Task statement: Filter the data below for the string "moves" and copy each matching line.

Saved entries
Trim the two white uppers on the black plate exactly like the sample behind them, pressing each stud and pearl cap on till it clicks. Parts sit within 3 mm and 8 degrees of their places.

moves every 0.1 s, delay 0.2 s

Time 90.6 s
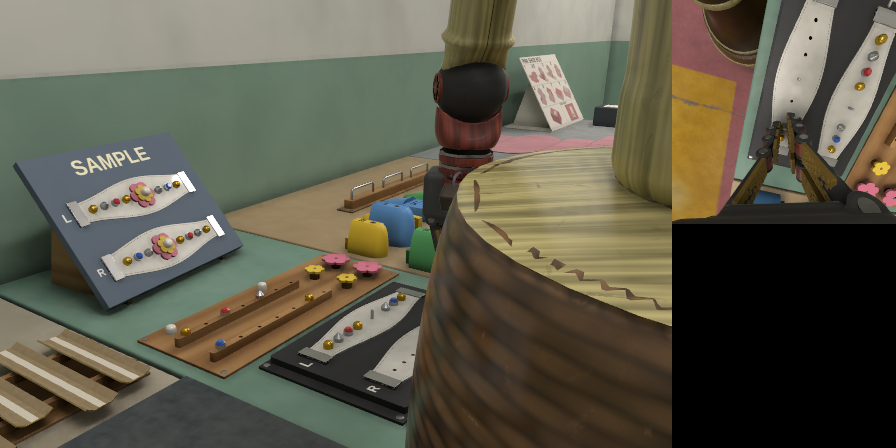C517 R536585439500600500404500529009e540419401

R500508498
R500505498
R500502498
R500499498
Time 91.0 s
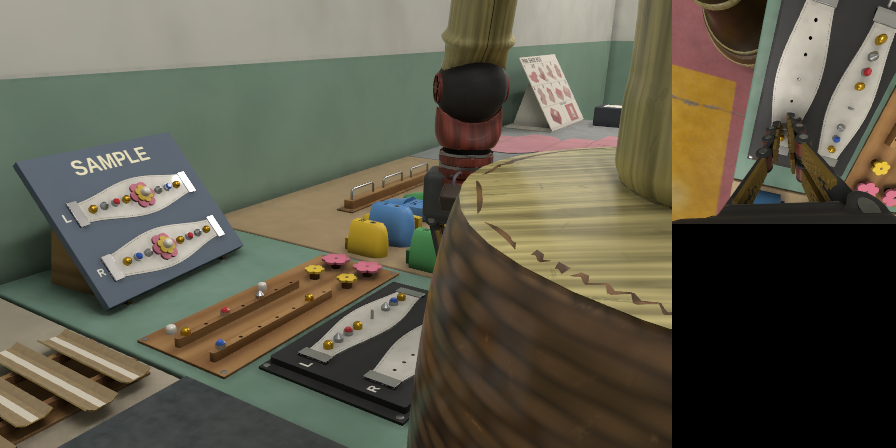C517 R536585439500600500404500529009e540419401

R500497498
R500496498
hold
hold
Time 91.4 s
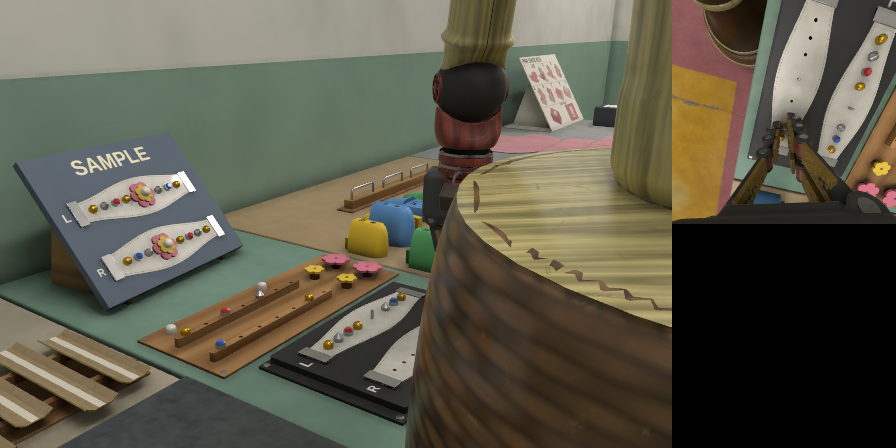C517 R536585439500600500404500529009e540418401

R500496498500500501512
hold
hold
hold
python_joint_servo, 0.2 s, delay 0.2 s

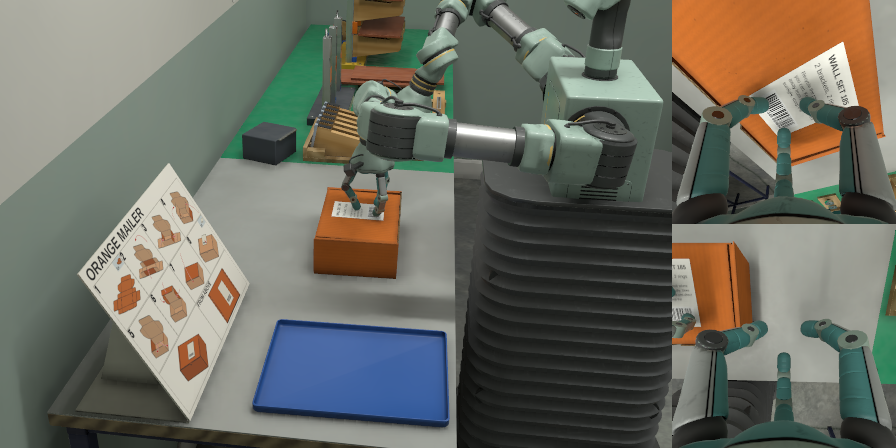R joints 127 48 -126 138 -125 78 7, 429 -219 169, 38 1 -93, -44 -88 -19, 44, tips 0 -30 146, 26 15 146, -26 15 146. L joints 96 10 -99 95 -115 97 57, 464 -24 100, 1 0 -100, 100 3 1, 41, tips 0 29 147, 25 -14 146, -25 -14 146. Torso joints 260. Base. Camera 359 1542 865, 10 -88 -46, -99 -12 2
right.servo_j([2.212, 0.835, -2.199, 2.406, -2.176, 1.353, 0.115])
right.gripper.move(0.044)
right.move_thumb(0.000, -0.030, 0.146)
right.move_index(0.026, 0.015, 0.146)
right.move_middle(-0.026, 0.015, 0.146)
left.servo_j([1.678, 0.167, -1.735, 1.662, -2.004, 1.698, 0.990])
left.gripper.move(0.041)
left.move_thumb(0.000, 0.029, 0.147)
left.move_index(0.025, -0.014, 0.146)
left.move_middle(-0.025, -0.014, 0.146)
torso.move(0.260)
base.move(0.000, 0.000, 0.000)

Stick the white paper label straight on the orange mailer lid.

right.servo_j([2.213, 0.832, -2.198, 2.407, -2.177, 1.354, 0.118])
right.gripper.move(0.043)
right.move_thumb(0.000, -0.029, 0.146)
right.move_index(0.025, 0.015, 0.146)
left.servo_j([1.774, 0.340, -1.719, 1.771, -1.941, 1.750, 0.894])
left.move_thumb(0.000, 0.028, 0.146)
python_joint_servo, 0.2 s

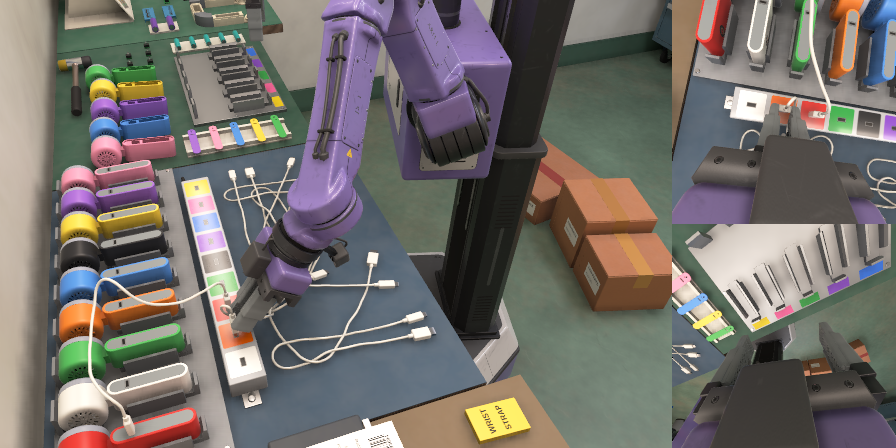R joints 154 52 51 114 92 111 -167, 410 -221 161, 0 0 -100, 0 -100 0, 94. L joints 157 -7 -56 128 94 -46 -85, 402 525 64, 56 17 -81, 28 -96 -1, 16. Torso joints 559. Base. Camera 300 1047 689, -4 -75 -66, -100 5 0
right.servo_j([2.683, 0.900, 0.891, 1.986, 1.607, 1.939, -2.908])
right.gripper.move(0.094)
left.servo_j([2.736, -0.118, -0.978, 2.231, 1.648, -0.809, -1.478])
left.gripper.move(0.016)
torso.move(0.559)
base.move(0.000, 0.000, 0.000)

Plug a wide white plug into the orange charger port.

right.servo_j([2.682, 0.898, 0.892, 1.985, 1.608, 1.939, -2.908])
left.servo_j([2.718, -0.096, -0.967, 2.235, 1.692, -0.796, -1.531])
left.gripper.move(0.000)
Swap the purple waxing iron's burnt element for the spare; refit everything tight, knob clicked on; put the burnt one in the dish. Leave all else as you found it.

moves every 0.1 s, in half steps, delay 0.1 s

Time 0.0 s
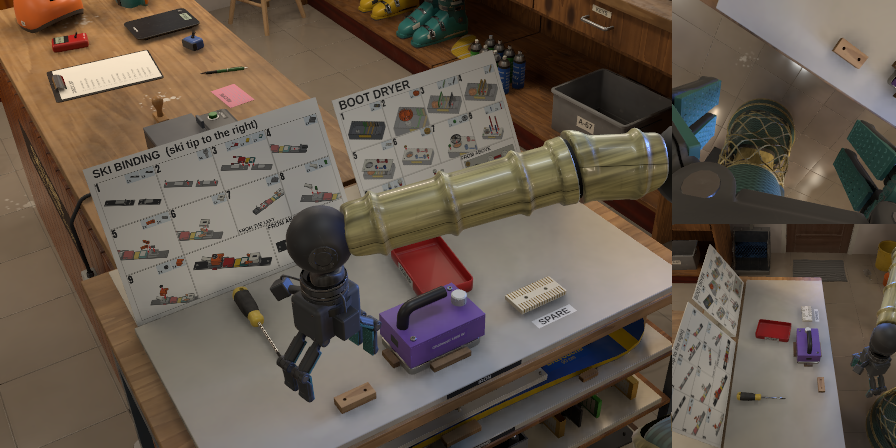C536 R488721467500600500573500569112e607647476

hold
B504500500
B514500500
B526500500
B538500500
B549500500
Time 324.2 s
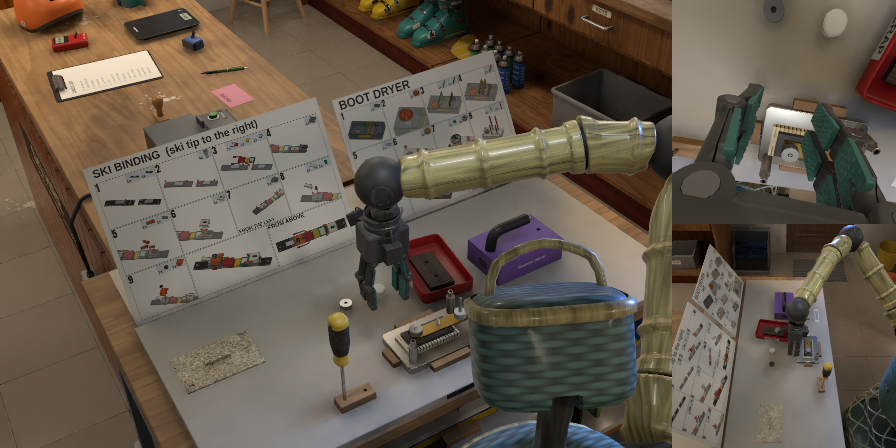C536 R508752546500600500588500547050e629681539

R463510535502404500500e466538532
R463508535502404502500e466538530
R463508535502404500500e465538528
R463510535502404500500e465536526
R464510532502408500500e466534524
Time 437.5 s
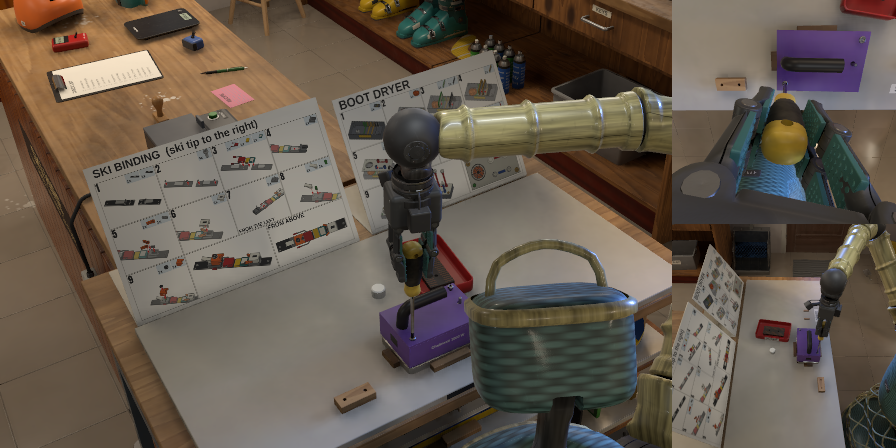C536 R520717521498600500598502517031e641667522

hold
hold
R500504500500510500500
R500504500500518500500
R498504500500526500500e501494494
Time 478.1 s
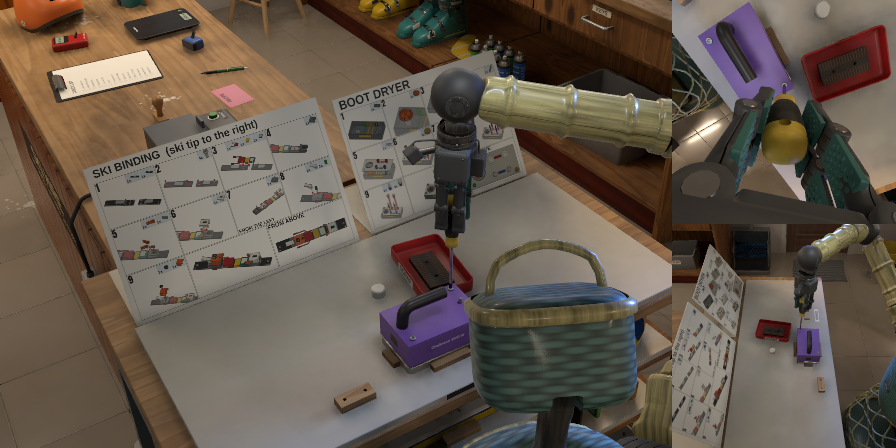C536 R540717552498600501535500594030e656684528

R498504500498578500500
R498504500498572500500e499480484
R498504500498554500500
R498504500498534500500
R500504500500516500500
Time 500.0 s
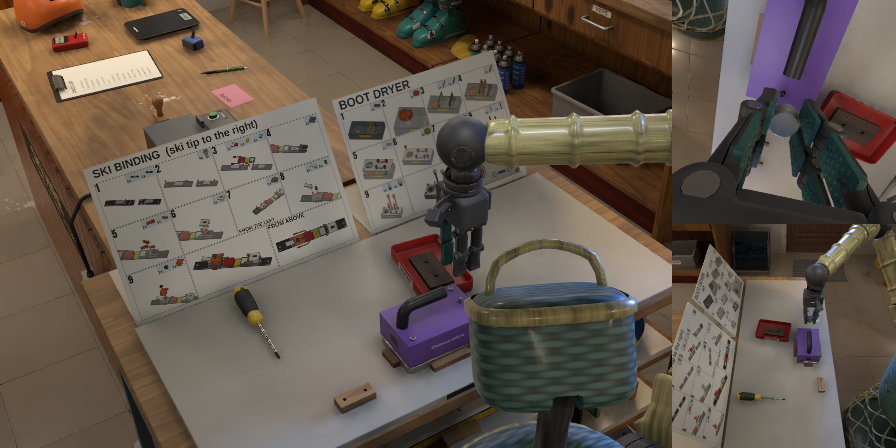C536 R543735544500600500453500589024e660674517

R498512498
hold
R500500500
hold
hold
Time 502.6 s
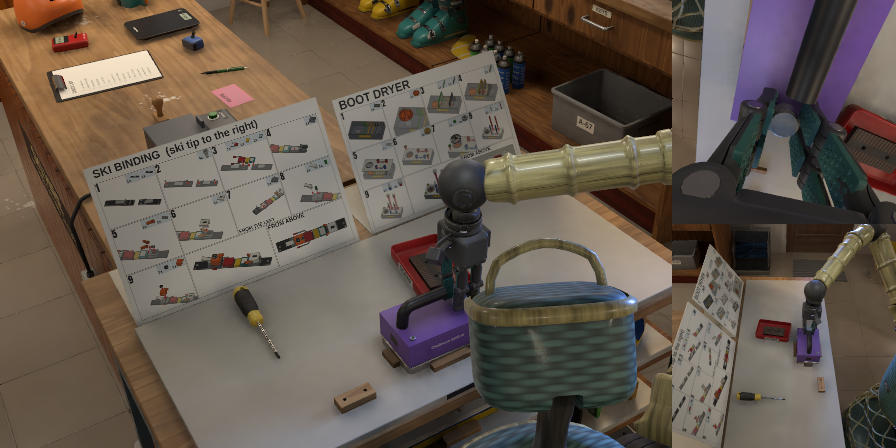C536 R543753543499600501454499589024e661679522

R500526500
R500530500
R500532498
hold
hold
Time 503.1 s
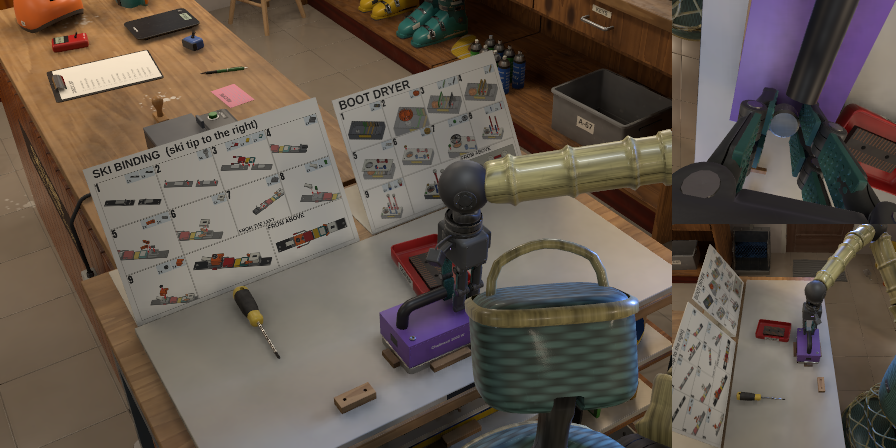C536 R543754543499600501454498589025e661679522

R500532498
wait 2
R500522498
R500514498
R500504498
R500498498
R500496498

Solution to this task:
moves every 0.1 s, delay 0.2 s
moves every 0.1 s, in half steps, delay 0.1 s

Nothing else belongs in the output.